On the local front, Senoia Raceway announced plans to host a big-money race on Nov. 12-13.

The plans are to pay $10,000 to win on Friday night, a considerable sum, then shell out $52,000 to the winner of Saturday night’s main event. Those numbers, as large as they are, are just for one finishing position, so the total purse likely will far surpass them.

Those are some pretty big numbers, especially for a tightwad like me. I pointed that out to track owner Sonny Pollard in a phone conversation earlier this week, but he seemed comfortable putting that much money on the table.

It made me think of a saying my friend Jeff Landrum used the other night: “You can’t play poker with scared money.”
Sonny Pollard’s money definitely is on the bold side.

On the national news front last week, another saying I picked up from friends years ago came to mind. That is: “A rising tide floats all boats.”
The debut race of the Camping World SRX (Superstar Racing Experience), master-minded by NASCAR Hall of Famers Tony Stewart and Ray Evernham along with former NASCAR exec George Pyne and sports media agent Sandy Montag, ran its debut race at Stafford Motor Speedway, the half-mile paved oval in Stafford Springs, Conn.

The race, carried live on CBS and run in front of a packed grandstand, featured NASCAR stars like Stewart, Greg Biffle and Michael Waltrip along with drivers from other disciplines, including the most recent Indy 500 winner Helio Castroneves. But in the end, it was a local New England Modified driver Doug Coby who took the checkered flag.

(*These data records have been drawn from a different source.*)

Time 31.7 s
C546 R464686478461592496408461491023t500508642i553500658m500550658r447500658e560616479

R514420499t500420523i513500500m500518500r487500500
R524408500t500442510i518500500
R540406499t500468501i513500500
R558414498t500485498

It was a big win for the entire short-track world to have established stars run a nationally televised event at a Saturday night short track.

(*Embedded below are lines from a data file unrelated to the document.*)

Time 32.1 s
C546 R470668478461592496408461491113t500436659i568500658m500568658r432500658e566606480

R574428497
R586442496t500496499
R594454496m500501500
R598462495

It also was a big boost for Stafford and its fans and for Coby, who received the kind of national attention that has eluded him even as he’s won six NASCAR Modified titles.

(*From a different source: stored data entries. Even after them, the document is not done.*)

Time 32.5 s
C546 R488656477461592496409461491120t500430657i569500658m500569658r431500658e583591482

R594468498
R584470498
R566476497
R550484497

That came on top of stretch of races elsewhere that saw the sport’s hottest driver, Kyle Larson, race a Late Model in the Dream at Eldora Speedway then fly to Texas where he won NASCAR’s All-Star race and its $1 million prize. It was his third-straight major NASCAR victory.

And he wasn’t done there as he flew to Ohio and on Monday night won an All Star Circuit of Champions sprint car feature at Wayne County Speedway in Orrville and another Wednesday night Waynesville Raceway Park.

I thought the person who writes Rocket Chassis’ Twitter posts did a great job of summing up how the sport’s rising tide [Larson] is lifting all boats.

They wrote: “[Larson] has changed the world of motorsports. He had made late model fans sprint car fans, made sprint car fans late model fans, NASCAR fans dirt fans and dirt fans NASCAR fans. No one has ever united the motorsports community like this. Nothing but respect.”
See y’all at the races.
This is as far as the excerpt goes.